The least defensible position is preventing public health personnel and anybody doing research from getting access to records and patient samples on demand. That idea, and the idea that people somehow “own” their cancers, diseases, what have you, after medical personnel have removed them is simply insanity.

The consequence of this ridiculous stand on public policy is that others are, de facto, killed because public health and researchers are not allowed access.

This position is not rational; it values embarrassment first. It is, in fact, absurd. It is a puerile policy constructed by windbags that has become a sacred cow without sensible debate.

khaled el emam

Thank you for your comment on the paper and on the general issue of privacy and public health.

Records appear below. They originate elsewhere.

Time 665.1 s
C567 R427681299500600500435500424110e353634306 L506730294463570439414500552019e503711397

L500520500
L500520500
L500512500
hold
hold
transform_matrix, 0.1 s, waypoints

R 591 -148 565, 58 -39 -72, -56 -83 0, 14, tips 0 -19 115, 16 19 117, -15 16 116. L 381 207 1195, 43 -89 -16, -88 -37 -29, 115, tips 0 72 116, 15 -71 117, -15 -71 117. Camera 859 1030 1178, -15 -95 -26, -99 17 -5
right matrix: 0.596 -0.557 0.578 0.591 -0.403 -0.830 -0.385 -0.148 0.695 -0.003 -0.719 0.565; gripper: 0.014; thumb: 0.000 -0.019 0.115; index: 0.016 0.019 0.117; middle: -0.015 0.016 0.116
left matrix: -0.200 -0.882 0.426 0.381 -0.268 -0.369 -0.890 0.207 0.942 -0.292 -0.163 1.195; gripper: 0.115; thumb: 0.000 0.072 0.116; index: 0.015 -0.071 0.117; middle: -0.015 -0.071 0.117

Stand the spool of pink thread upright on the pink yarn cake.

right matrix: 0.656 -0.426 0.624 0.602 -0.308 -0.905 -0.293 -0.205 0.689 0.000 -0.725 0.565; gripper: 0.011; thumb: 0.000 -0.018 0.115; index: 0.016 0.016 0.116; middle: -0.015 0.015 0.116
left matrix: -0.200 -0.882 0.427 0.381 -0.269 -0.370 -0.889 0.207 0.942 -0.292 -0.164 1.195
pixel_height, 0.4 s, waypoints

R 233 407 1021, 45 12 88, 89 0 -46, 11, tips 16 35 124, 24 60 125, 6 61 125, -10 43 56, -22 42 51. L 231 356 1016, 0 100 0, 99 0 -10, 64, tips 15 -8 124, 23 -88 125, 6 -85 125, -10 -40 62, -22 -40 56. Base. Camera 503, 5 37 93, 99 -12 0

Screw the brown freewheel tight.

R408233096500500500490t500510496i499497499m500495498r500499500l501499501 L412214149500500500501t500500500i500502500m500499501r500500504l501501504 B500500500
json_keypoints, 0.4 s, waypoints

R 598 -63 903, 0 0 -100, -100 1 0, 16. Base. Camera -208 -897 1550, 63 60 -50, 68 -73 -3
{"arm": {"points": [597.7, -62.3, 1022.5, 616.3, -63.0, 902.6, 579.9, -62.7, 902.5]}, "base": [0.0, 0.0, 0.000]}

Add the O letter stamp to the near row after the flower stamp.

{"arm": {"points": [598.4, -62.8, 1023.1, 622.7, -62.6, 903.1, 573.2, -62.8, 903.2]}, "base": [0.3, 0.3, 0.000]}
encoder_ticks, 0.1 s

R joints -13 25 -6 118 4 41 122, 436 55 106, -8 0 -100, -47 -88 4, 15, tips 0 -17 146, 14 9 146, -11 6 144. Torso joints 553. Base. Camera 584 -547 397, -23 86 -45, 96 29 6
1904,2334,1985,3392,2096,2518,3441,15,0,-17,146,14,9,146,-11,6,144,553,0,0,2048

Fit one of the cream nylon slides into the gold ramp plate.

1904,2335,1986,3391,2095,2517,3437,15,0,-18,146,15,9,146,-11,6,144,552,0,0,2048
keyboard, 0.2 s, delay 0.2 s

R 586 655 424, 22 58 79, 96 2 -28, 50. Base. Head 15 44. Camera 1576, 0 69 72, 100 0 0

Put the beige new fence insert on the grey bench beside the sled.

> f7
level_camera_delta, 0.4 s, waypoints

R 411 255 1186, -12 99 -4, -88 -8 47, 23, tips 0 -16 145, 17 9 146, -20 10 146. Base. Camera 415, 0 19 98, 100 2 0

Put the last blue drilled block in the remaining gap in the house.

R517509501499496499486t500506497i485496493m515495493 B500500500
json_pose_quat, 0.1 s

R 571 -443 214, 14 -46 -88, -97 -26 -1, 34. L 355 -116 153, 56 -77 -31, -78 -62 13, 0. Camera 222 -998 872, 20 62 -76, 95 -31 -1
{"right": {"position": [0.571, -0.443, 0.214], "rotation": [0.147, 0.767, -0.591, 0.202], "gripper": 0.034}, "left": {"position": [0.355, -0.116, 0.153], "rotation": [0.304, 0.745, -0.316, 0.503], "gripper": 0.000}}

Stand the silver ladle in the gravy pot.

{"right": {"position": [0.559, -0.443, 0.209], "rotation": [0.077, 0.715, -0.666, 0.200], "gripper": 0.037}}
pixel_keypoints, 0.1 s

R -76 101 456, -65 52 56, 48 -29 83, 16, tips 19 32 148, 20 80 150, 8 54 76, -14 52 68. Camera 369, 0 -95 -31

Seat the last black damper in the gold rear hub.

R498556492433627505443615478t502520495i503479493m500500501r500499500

I think there are a few things that need to be considered: (a) there is increasing evidence that patients themselves are taking privacy protective behaviors because they are concerned about how their health information is being used (the numbers vary by jurisdiction, but for example in the US it is 15%-17% of surveyed adults admit to lying to their doctor, not seeking care, not revealing certain pieces of information, and seeing multiple providers) and a large percent of providers admit to not including information in the medical record at the request of their patients or putting different information, and (b) there is increasing evidence that providers themselves are reluctant to share information with public health because they do not want to jeopardize the physician-patient relationship and because they are concerned about how data is handled once it is disclosed to public health (we have just published a paper on this in BMC Public Health) – and this holds when disclosures are mandated and when there are severe outbreaks. These are the current trends, and if they continue then less useful information will be disclosed to public health. One way to address this is to de-identify the data. There is evidence that this will make patients more comfortable with disclosing their information, as well as providers.

Therefore, this work, at the end of the day, is intended to help make more data available rather than restrict it. Without de-identification methods the trends are not supportive of more data disclosures.